Back on the Festival Circuit

On Saturday, I was invited to perform at the inaugural New Pitsligo International Spoken Word Festival. It’s not the obvious location for an international festival. It’s easy enough to reach Aberdeen by train, but to reach New Pitsligo involves at least two connecting buses, many of them via Fraserburgh.

I was given a 4pm slot to perform in the Public Hall. In practice, it was closer to 5pm because the small delays by previous acts had built up to a much longer delay during the afternoon.

I presented new material, namely found poetry, constructed from sources including a calculus textbook and e-mail subjects. It took a few of my 15 minutes to warm up the audience and win them over, but they seemed to enjoy it by the end.

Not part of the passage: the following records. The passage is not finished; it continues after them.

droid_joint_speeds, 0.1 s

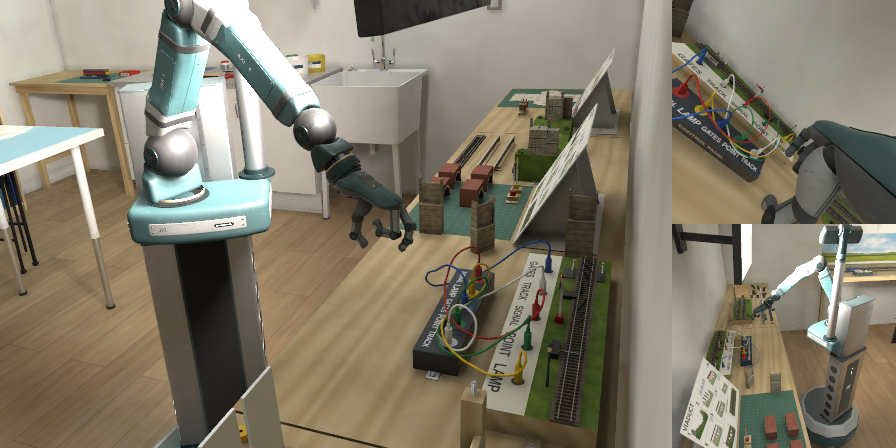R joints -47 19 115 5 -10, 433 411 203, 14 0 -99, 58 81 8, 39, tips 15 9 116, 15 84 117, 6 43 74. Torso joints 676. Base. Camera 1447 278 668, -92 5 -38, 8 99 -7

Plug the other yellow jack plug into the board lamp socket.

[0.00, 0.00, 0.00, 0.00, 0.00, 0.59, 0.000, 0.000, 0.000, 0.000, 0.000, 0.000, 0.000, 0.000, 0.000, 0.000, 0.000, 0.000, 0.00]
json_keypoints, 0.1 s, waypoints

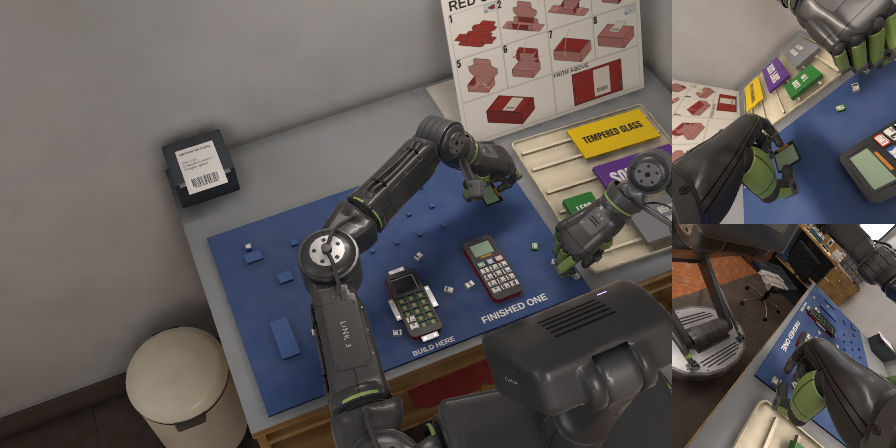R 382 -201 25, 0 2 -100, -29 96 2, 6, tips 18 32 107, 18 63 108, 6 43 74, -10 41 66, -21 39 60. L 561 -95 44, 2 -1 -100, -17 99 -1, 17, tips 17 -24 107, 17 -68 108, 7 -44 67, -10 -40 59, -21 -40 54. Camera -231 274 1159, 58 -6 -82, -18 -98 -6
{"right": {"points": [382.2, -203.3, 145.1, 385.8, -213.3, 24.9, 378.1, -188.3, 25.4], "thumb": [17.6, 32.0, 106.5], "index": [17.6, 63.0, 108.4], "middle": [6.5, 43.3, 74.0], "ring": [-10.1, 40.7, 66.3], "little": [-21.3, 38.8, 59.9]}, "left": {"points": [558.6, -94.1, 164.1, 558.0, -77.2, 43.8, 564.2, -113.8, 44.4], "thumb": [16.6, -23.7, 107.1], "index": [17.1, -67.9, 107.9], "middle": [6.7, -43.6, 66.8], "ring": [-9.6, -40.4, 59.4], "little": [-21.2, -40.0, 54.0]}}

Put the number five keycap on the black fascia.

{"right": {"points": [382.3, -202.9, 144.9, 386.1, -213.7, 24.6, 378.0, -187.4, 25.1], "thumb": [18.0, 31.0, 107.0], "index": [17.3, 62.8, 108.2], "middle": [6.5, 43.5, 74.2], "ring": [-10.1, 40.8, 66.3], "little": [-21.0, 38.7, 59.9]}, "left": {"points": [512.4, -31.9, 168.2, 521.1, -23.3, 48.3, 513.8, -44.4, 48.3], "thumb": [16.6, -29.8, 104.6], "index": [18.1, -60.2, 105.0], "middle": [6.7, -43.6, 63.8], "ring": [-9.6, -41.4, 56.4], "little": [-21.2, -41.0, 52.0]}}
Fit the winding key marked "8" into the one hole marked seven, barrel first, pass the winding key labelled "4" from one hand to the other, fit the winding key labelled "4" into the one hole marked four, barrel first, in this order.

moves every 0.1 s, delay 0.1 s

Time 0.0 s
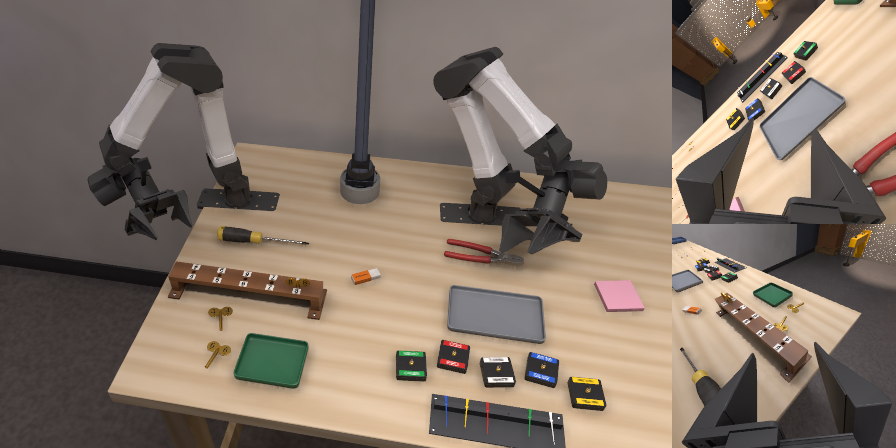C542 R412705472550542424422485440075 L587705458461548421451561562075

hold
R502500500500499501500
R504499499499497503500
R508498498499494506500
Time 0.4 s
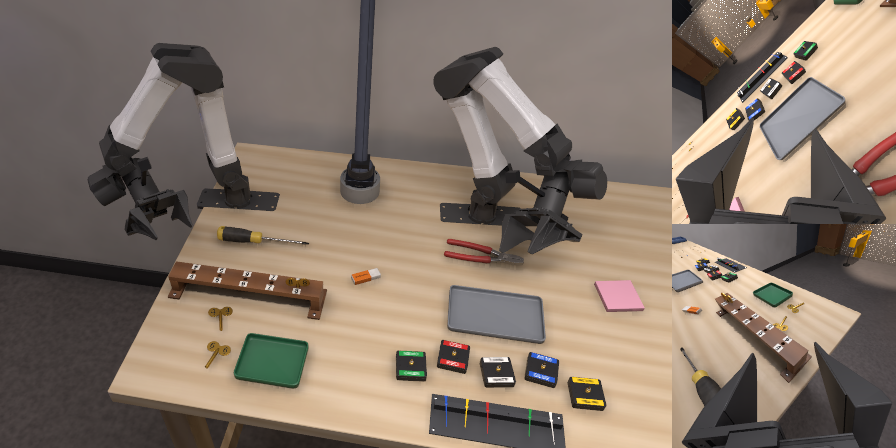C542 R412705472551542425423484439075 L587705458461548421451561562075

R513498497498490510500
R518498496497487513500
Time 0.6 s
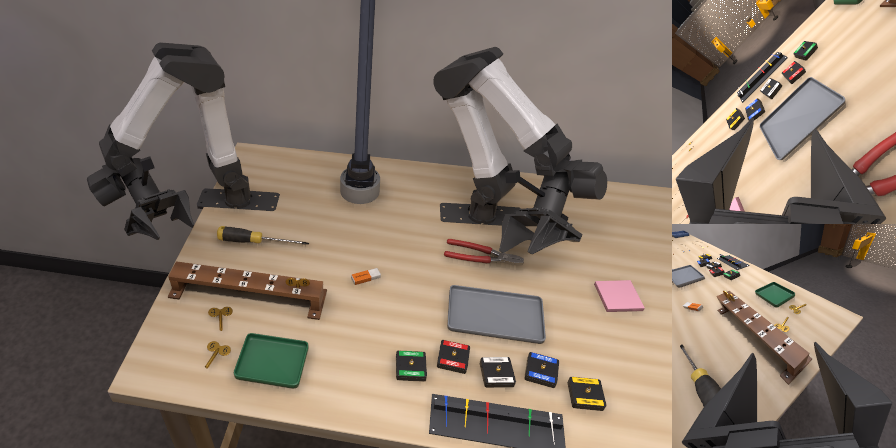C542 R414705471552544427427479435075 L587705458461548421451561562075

I have a few other festival-type events coming up soon, including a collaboration with an Edinburgh-based poetry group and a Dundee Fringe in September, and I look forward to seeing what comes of those.

When to Break a Line of Poetry

During my last poetry group meeting, I was inspired to create a type of verse known as found poetry. This is created by taking phrases, passages or sometimes individual words from another work – often a prose piece – and reframing them, frequently by altering the line breaks.

My source material was taken from a comment that another member had written when distributing our poems. Here it is as prose:

Collation enfolded. Zoom link below for this evening. There have been recent times in recent weeks where the Wi-Fi at 2 Shore Terrace has been decidedly dodgy.

I then arranged this into a short piece that illustrates arguably the most obvious distinction between prose and poetry: the difference between sentences and lines.

Collation enfolded.
Zoom link below for this evening.
There have been recent times
in recent weeks where the Wi-Fi
at 2 Shore Terrace
has been decidedly dodgy.

The original material uses the sentence as a delimiter, whereas the reworked version uses a combination of sentences and lines.

I felt the first two sentences would work well as complete lines on account of their brevity. The third sentence, by contrast, runs over four lines to emphasise the repetition of recent times and recent weeks. It is also considered good practice to end a line with a strong noun or verb, as the reader is likely to linger there for a moment longer than the other words.

If you want to try this yourself, here’s a more in-depth discussion about the difference between a sentence and a line. It’s also worth reading a few examples, such as when a journalist used the technique on speeches by the politician Donald Rumsfeld.

Finding Poetry from Odd Sources

Poets are often characterised as agonising for hours over a single word or phrase, or even a punctuation mark. Yet sometimes, the source material arrives almost wholesale and just needs a little packaging. This is the art of found poetry.

In 2003, the journalist Hart Seely wrote a piece for the Slate website in which he took chunks of speeches by Donald Rumsfeld, who was then the US Secretary of Defense, and turned them into short verses. The phrase ‘There are known knowns,’ caught the imagination of the public for a brief time.

Sometimes the phrase is just a single line that the poet then expands into a further thought. Some years ago, Luke Wright took a quote by Boris Johnson and turned it into a piece called Once You Clear the Bodies. In this instance, a lot has been added to that one line in a satirical manner.

Away from politics, a classic source of material is the shipping forecast, issued by the Met Office. Looking at any given part of it, there are no wasted words; even a phrase like ‘gale force 8’ often has ‘force’ removed to increase its brevity. The forecast is also broadcast on BBC Radio 4, always at a moderate pace, which is easily parroted and parodied.

If you’re dabbling in found poetry, always be careful not to steal someone’s work outright. The examples above use politicians’ statements and public weather reports, so they’ll generally be safe to use.

But simply adding line breaks to work that’s already creative, such as a novel or a film script, is unlikely to be considered fair use. In short: have fun but be cautious.